Structural formula of amiodarone.

Amiodarone treats ventricular arrhythmia, a potentially fatal form of arrhythmia, a disease of the heart where it has an irregular heartbeat that is either too fast or too slow. It is especially recommended for patients who do not respond well to other typical therapies. Amiodarone belongs to the third antiarrhythmic pharmacological class, which is known as antiarrhythmic drugs. It helps to maintain a regular heart rhythm by acting directly on heart tissue and effectively slowing down nerve impulses to the heart. In addition, amiodarone inhibits the potassium current, which repolarizes the myocardium during the third phase of the cardiac action potential. As a result, the effective folding time of the heart cells and the length of the action potential are prolonged, which in turn reduces the incidence of arrhythmia.

=== Tonabersat ===

Structural formula of tonabersat.

Tonabersat is a novel benzopyran compound that selectively binds to a unique brain site, α2δ-1 subunit of voltage-gated calcium channels. This reduces calcium intake of this channel. Calcium intake reduction of the channels is associated with reducing Cortical Spreading Depression (CSD) as it inhibits gap-junction communication. This is important as CSD relies on neuronal-glial cell communication through connexin-containing gap junctions and hemichannels, and this abnormal sensory processing due to peripheral and/or central sensitization is found to cause migraines.

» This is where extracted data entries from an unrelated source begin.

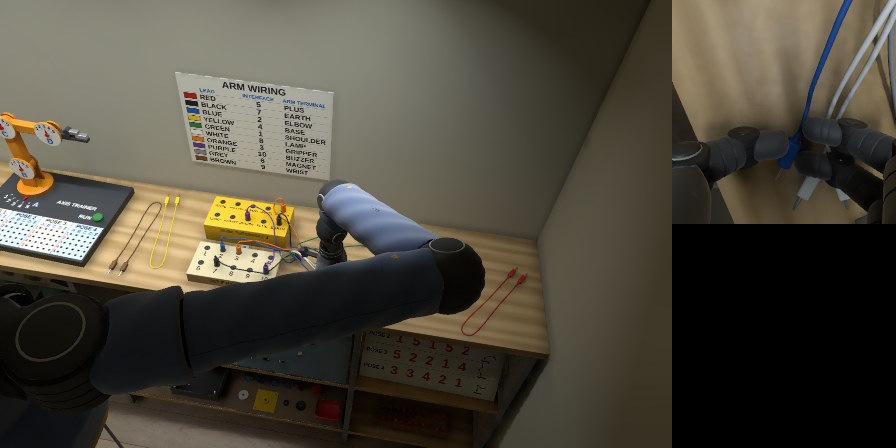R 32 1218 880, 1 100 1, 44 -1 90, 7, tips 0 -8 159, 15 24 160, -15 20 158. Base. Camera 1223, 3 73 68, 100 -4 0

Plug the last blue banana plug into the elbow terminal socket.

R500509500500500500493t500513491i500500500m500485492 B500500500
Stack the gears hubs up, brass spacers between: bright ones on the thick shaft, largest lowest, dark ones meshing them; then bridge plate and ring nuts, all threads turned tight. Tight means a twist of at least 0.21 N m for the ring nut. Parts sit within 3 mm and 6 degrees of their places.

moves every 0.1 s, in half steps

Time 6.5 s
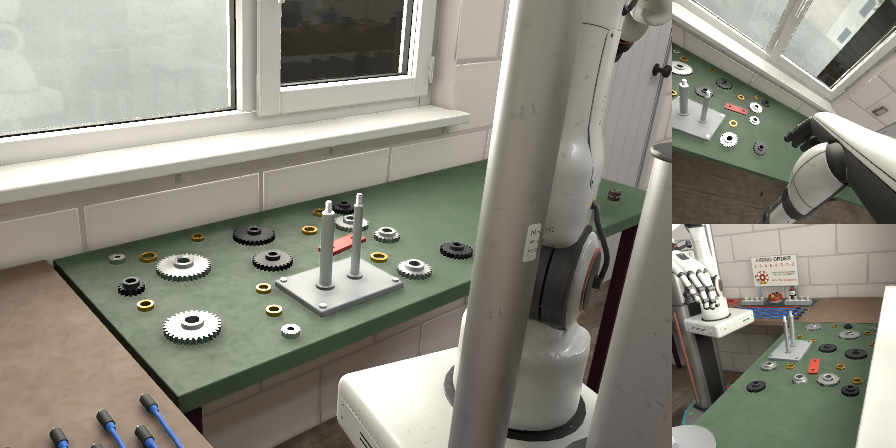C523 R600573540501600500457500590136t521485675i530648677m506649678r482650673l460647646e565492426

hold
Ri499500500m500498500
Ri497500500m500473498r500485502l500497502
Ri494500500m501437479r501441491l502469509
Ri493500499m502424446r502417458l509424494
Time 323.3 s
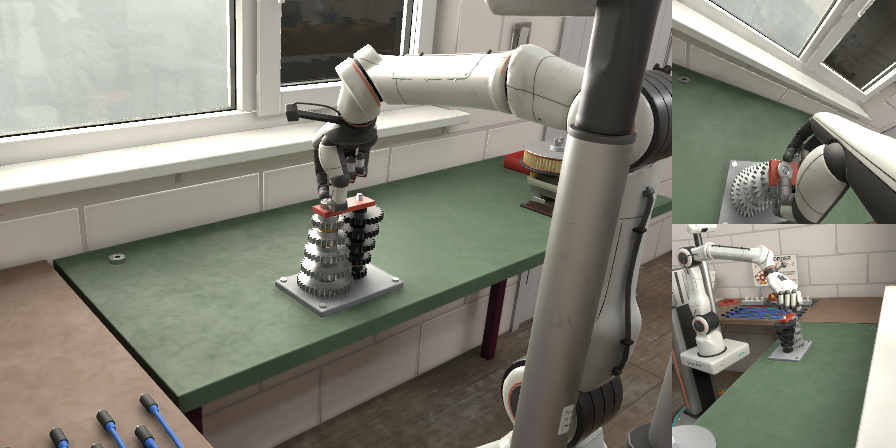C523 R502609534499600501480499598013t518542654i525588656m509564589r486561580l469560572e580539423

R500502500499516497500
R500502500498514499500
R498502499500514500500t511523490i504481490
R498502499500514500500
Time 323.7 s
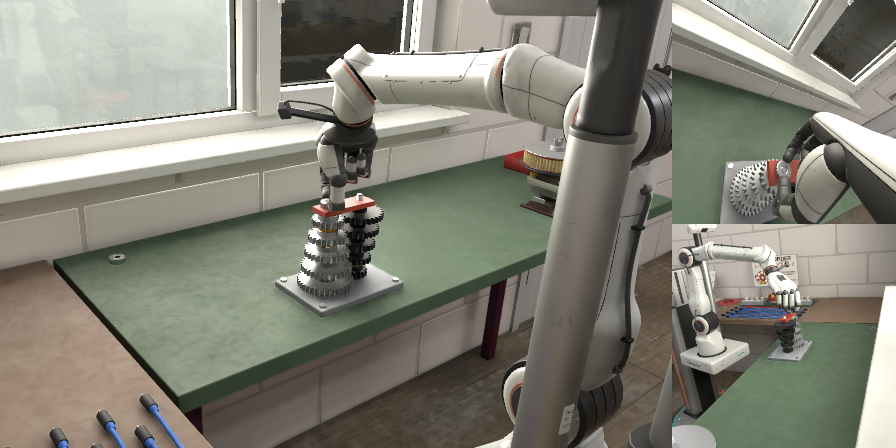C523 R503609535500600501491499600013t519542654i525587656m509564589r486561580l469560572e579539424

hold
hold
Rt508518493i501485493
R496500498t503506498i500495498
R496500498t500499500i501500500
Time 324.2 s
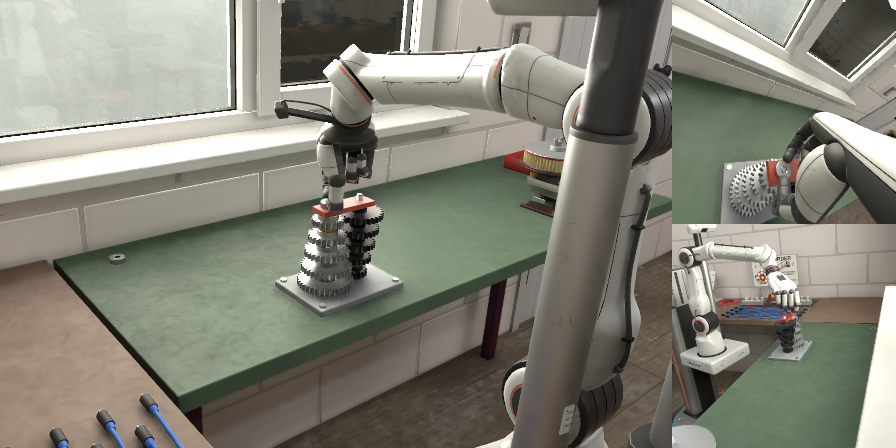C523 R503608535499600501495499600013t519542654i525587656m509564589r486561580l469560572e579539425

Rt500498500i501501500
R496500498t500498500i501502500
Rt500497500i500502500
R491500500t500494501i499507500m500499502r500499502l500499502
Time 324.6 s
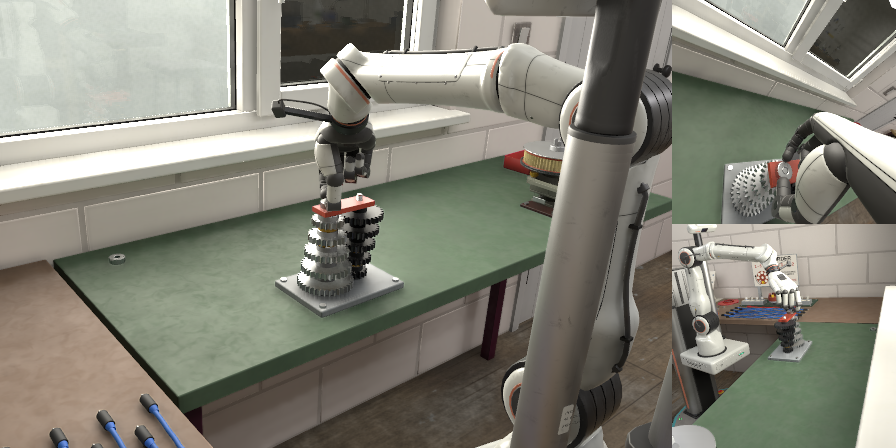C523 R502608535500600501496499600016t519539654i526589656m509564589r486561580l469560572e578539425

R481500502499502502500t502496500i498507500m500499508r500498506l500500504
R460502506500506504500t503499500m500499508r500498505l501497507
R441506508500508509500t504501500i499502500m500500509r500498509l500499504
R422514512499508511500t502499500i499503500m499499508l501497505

===Rotigaptide and danegaptide===
Recently, rotigaptide and danegaptide were found to be effective as an antidote to toxicity caused by overdose of certain drugs, such as Bupropion. Bupropion is an antidepressant, but is also a cardiotoxin if ingested in large doses. Rotigaptide and danegaptide, two small-molecule medications that increase gap junction conductance by facilitating gap junction activity, can prevent the binding or passing of bupropion to the cardiac gap junctions. Thus the modulators can be essential to preventing overdose of bupropion.